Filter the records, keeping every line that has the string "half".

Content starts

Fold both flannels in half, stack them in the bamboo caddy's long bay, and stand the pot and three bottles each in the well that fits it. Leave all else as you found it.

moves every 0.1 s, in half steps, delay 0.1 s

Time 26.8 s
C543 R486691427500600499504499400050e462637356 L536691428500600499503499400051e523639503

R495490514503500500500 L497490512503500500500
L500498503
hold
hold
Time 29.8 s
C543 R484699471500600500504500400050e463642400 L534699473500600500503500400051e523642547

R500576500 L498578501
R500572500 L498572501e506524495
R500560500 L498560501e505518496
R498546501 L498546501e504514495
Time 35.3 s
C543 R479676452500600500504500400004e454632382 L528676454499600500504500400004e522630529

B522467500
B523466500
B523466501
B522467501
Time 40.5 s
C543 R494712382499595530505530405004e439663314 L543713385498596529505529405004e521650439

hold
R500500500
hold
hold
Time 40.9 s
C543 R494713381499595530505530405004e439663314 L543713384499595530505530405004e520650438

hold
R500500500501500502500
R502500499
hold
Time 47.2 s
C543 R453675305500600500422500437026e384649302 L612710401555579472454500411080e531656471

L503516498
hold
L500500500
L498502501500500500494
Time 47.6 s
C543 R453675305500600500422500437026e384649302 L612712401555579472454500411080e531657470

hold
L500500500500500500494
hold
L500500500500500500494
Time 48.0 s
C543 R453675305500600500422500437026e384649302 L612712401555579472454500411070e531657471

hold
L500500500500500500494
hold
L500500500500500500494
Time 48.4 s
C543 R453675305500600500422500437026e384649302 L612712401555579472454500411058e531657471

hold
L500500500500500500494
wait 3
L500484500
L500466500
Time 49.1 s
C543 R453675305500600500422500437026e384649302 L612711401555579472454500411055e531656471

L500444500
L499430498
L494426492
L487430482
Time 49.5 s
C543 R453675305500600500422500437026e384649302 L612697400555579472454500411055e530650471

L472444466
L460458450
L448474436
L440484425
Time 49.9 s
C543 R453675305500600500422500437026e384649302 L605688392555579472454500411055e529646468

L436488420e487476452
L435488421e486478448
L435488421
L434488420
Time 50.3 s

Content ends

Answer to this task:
Fold both flannels in half, stack them in the bamboo caddy's long bay, and stand the pot and three bottles each in the well that fits it. Leave all else as you found it.
moves every 0.1 s, in half steps, delay 0.1 s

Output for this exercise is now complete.